Mike

Posted on May 24

🎙️Interview Coach AI — Practice Mock Interviews Locally with Gemma 4 + Jan

#devchallenge #gemmachallenge #gemma

Gemma 4 Challenge: Build With Gemma 4 Submission

This is a submission for the Gemma 4 Challenge: Build with Gemma 4

What I Built

Interview Coach AI is a local-first mock interview web app. You work through a 10-module curriculum (self-intro, behavioral, technical, capstone mock), speak or type your answers to an AI recruiter, and get a full performance report when the session ends — radar scores, strengths, weaknesses, and written feedback.
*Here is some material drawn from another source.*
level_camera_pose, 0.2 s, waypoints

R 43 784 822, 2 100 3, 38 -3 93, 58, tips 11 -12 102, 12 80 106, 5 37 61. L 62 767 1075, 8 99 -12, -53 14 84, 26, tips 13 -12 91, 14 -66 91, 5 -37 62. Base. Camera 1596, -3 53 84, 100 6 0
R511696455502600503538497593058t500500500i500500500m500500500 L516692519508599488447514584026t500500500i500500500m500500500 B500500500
The product loop is simple on purpose:

Pick a lesson on the practice hub
Start a Preparation session (guided flow, live transcript, real-time scores)
Review analytics and track progress in your browser

No cloud LLM bill for the core experience. The “brain” of the app is Gemma 4 running on your machine, wired through Jan’s local server and its OpenAPI/Swagger docs so you can inspect and test every call before the React app ever hits it.

Demo

Quick local demo (no deploy required):

git clone https://github.com/longphanquangminh/gemma-interview.git
cd gemma-interview
npm install
cp .env.example .env
npm run dev

1/ Open Jan → load gemma-4-E4B-it-IQ4_XS → start the local API server (default http://127.0.0.1:1337)
2/ Open Jan’s Swagger / API docs in the browser — confirm POST /v1/messages responds

Jan app:

LLM Swagger:

3/ Visit http://localhost:3000 → Open practice hub → Module 1 → Preparation → complete one question and open the report

That’s the whole contest story: Gemma on Jan, in your room, in your app.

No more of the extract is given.